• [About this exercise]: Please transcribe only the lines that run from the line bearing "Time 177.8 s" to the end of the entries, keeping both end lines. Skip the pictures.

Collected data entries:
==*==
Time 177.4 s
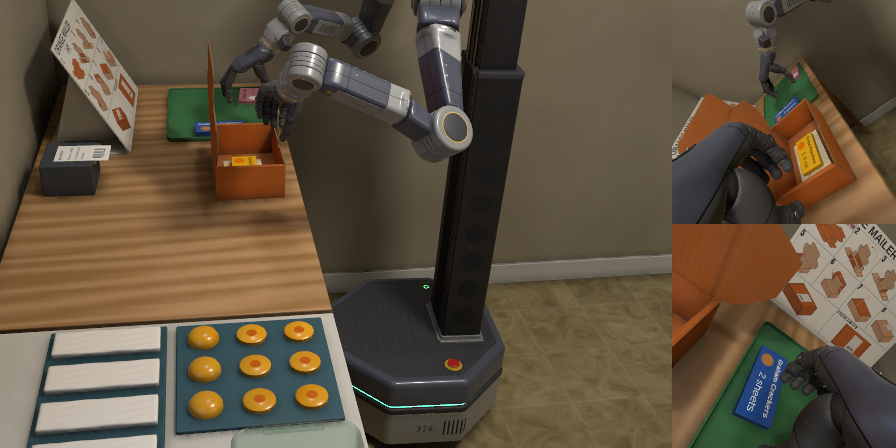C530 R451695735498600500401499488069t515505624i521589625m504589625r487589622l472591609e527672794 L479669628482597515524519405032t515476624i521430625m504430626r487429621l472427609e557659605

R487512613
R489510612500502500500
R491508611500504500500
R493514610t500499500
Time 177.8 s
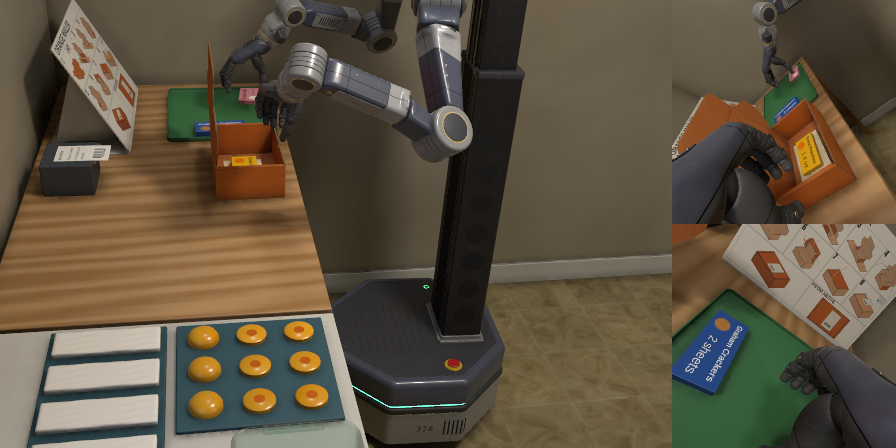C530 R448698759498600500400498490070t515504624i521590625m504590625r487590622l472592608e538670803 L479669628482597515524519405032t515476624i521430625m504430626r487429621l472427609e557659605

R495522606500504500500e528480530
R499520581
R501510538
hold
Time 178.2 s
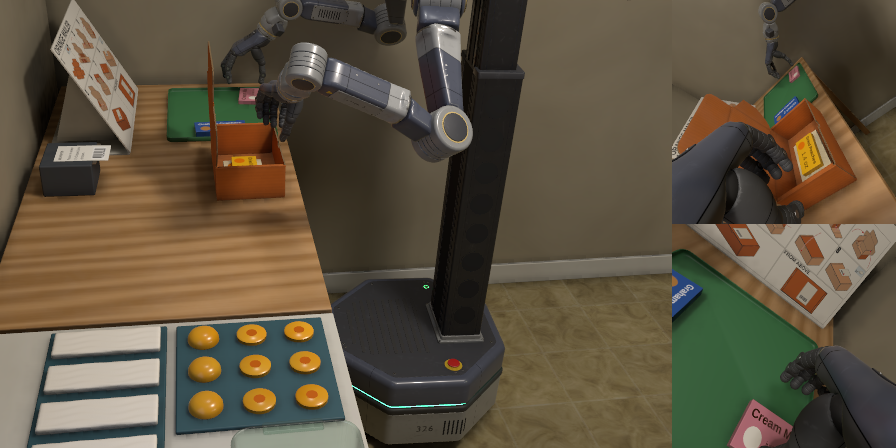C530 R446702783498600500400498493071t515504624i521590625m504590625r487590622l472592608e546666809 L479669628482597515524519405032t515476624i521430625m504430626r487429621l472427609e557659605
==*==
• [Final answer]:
Time 177.8 s
C530 R448698759498600500400498490070t515504624i521590625m504590625r487590622l472592608e538670803 L479669628482597515524519405032t515476624i521430625m504430626r487429621l472427609e557659605

R495522606500504500500e528480530
R499520581
R501510538
hold
Time 178.2 s
C530 R446702783498600500400498493071t515504624i521590625m504590625r487590622l472592608e546666809 L479669628482597515524519405032t515476624i521430625m504430626r487429621l472427609e557659605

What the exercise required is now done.